Health risk assessment
The incremental lifetime cancer risk (ILCR) model was introduced to assess age- and pathway-specific potential cancer risks of soil PAHs in Jizhou district and Ninghe district. A detailed description of this model is provided in the Supplementary Content. As shown in Table 1 and Table 2, the orders of magnitude of ILCRsinhalation for different ages varied in a range of 10−12 to 10−10, about 104 to 105 times lower than ILCRsingestion and ILCRsdermal. Hence, residents in Jizhou district and Ninghe district possibly exposed to soil PAHs via ingestion and dermal contact, while the exposure via inhalation was negligible.
In 2001, for children, adolescents and adults in Jizhou district, ILCRsingestion and ILCRsdermal ranged from 5.91 × 10-8 to 5.19 × 10-7 and from 1.42 × 10-7 to 8.84 × 10-7, while in Ninghe district, ILCRsingestion and ILCRsdermal for these three age groups were from 6.64 × 10-8 to 1.15 × 10-6 and from 1.59 × 10-7 to 1.95 × 10-6, except one sample with ILCR values greater than 10−6. ILCRsingestion and ILCRsdermal in Ninghe district were slightly higher than those in Jizhou district. Totally, the vast majority of samples in these two districts had ILCRs lower than the safe value of 1 × 10-6, indicating health risks are generally at a safe level.

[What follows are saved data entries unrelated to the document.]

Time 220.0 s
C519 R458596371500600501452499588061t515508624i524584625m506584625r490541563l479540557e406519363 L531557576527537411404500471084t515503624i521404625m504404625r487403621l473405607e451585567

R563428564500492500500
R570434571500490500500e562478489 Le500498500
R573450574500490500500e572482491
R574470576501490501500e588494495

In 2018, the ILCRs of all exposure pathways for residents were relatively higher than those in 2001. For residents in Jizhou district, ILCRsingestion and ILCRsdermal ranged from 5.90 × 10-8 to 1.72 × 10-6 and from 1.41 × 10-7 to 2.92 × 10-6, respectively. At 11 of the 28 samples, ILCRsdermal were higher than 10−6 for children, adolescents and adults, and ILCRsingestion were greater than 10−6 for children and adults. For Ninghe district, ILCRsingestion and ILCRsdermal were from 7.54 × 10-8 to 1.18 × 10-6 and from 1.80 × 10-7 to 2.01 × 10-6, respectively. For children and adolescents, ILCRsdermal were higher than 10−6 at 6 of the 29 samples, but for adults, ILCRsdermal were higher than 10−6 at 13 samples. It should be noted that there was only one sample with ILCRsingestion greater than 10−6 for children and adults. These results indicate higher cancer risks to residents in these two districts in 2018, with dermal contact as the chief exposure pathway. The increase in cancer risks from 2001 to 2018 occurred mainly because the alterations of PAH sources led to the predominance of DahA which has a highest TEF and therefore a strong carcinogenic potency equal to BaP. In view of the fact that DahA is considered as an indicator for the vehicular emission (Fraser et al., 1997; Motelay-Massei et al., 2005), a substitution of diesel and gasoline by clean energies in vehicles and an option of public transit over private cars should be advocated to reduce the health risks to local residents.